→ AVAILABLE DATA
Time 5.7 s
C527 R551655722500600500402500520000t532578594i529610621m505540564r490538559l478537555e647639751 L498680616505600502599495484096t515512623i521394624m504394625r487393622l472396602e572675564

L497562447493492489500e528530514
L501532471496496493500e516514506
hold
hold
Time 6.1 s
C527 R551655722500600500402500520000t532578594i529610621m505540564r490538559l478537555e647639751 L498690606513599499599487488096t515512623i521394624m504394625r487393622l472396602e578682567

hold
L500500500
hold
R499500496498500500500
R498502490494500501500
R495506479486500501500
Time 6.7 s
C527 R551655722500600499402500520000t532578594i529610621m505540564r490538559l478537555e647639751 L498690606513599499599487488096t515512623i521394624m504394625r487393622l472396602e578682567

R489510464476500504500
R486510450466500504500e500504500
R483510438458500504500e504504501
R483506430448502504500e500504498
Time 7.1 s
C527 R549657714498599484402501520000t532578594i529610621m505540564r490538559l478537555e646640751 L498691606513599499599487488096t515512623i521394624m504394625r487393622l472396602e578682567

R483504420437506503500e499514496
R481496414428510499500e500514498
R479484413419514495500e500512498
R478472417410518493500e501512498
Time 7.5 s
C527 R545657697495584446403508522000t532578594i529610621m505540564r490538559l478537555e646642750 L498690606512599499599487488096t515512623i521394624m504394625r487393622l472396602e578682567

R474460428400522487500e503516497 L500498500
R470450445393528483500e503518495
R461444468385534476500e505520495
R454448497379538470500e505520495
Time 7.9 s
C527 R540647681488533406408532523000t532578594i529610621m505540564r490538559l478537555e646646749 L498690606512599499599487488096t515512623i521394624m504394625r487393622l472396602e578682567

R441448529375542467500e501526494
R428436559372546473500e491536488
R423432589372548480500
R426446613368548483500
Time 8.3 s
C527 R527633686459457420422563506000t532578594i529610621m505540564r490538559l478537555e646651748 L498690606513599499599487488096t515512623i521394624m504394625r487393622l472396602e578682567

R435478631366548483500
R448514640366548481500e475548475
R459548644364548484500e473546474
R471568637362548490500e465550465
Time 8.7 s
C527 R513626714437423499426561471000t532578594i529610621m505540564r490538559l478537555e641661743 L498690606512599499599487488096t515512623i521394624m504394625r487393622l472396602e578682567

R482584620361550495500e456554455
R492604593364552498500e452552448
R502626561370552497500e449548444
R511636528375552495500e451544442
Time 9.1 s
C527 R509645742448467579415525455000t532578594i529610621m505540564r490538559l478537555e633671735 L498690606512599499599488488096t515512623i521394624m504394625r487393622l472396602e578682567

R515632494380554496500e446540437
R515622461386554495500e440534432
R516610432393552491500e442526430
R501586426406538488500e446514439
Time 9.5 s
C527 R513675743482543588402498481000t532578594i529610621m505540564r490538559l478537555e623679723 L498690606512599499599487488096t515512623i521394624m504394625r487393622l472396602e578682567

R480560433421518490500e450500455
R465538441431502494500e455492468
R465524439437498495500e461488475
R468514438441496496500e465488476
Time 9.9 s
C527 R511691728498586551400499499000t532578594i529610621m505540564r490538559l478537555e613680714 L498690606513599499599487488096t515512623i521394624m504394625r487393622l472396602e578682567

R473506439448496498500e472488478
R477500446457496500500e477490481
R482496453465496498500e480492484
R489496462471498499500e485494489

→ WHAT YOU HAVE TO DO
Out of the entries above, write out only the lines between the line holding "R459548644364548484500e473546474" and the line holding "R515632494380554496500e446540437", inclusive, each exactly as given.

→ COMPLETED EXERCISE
R459548644364548484500e473546474
R471568637362548490500e465550465
Time 8.7 s
C527 R513626714437423499426561471000t532578594i529610621m505540564r490538559l478537555e641661743 L498690606512599499599487488096t515512623i521394624m504394625r487393622l472396602e578682567

R482584620361550495500e456554455
R492604593364552498500e452552448
R502626561370552497500e449548444
R511636528375552495500e451544442
Time 9.1 s
C527 R509645742448467579415525455000t532578594i529610621m505540564r490538559l478537555e633671735 L498690606512599499599488488096t515512623i521394624m504394625r487393622l472396602e578682567

R515632494380554496500e446540437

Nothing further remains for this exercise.